The IDisposable interface contains exactly one method: Dispose(). It is nothing but a cleanup method which uses a slightly more generic name than Close(). Many diverse objects implement IDisposable, from AsymmetricAlgorithm to Image to SqlConnection. A list of direct implementers of IDisposable in the .NET Class Library is here, but please note that it doesn’t include classes which indirectly implement IDisposable by having a parent (or grandparent, or great-grandparent…) class which is a direct implementer.

The using statement is basically nothing but syntactic sugar, as

1
2
3
4


using (FileStream fs = File.Open(filename, FileMode.Create, FileAccess.Write))
{
    ... do work with fs
}

… is more-or-less short for

 1
 2
 3
 4
 5
 6
 7
 8
 9
10
11
12
13


FileStream fs = null;
try
{
    fs = File.Open(filename, FileMode.Create, FileAccess.Write);
    ... do work with fs
}
finally
{
    if (fs != null)
    {
        ((IDisposable) fs).Dispose();
    }
}

The cast in the code fragment ((IDisposable) fs).Dispose(); is necessary because it is possible in C# to implement interface methods which are only exposed via that particular interface and not by the implementing class (see here). In other words, the following code won’t compile:

1
2
3
4
5
6
7


class A : IDisposable
{
    void IDisposable.Dispose() { ... }
}

A a = new A();
a.Dispose();

… whereas if you replace a.Dispose() with ((IDisposable) a).Dispose(); it will. This was likely added to allow a class to implement two separate interfaces which have a method with an identical name and signature.

People familiar with C++ may note, as Herb Sutter did, that using and IDisposable are little but a more verbose (and perhaps uglier) form of a C++ destructor. Furthermore, since a C++ destructor is automatically executed (whether upon block exit for stack-based objects or upon delete for heap-based objects), whereas Dispose() must be explicitly invoked, one is much less likely to forget to call a C++ destructor (i.e. essentially never unless one leaks memory).

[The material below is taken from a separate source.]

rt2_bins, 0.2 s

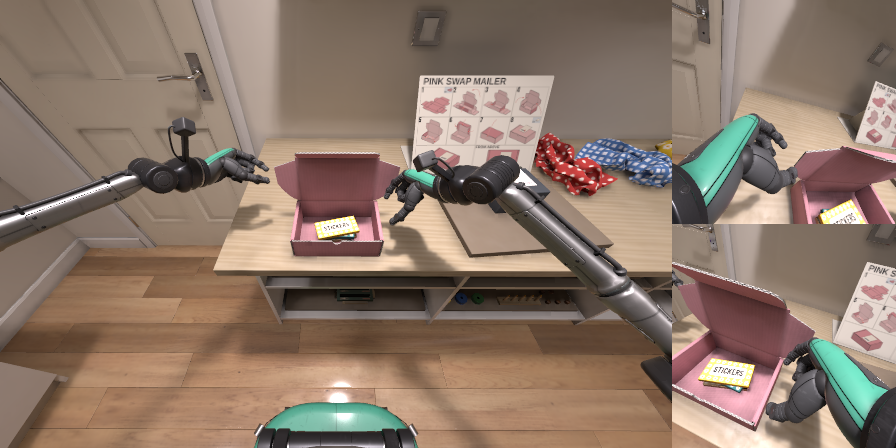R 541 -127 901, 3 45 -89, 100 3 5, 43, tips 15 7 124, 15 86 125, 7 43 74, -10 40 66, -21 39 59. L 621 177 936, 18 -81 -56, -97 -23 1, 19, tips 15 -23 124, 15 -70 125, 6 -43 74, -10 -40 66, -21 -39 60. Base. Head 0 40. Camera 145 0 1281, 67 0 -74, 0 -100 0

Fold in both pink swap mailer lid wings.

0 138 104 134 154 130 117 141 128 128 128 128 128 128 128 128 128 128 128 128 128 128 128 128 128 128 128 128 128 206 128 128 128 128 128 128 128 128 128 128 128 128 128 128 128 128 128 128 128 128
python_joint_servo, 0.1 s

This is important because it is usually bad to forget to call Dispose() for any objects which implement IDisposable once you are done with them. (By the way, Anders Hejlsberg, I wouldn’t mind a construct in C# which provides for automatically calling Dispose() at block-end; it would help eliminate using’s verbosity.)

In my upcoming posts, I will discuss some guidelines for writing classes which implement IDisposable and then describe and demonstrate some useful classes which I have written that implement IDisposable.

Footnotes

If you are interested as to how the .NET garbage collector works, read the article Garbage Collector Basics and Performance Hints on MSDN.
Savvy readers may be aware that many garbage collected languages provide a way for the programmer to force (more like strongly suggest) that a garbage collection happen at this instant — such as .NET’s GC.Collect() method3.
Extremely savvy readers may be aware that in general calling the GC.Collect() method is a bad idea.
File locking isn’t the only reason to worry about nondeterministic finalization of FileStream objects. Another concern is the fact that FileStream performs buffering, and the data won’t be flushed unless Flush(), Close(), or Dispose() is called. Therefore, if you were to open up a file for writing with the permissive FileShare.Read flag (which probably isn’t a good idea in most cases), there’s a high probability that readers will see incomplete data until the aforementioned functions are called (either explicitly or through a form of deterministic finalization).
I used the example of file locking because it is close to heart. At a previous job I had to deal with the problem of a coworker inadvertently holding onto locks in perpetuity in a daemon process quite a few times. I presume the problem related to not closing the file when exceptions were thrown (otherwise it would have happened more often). Unfortunately the code was apparently poorly designed or not understood and the program was not fixed; instead the solution was to reboot the machine. Yow.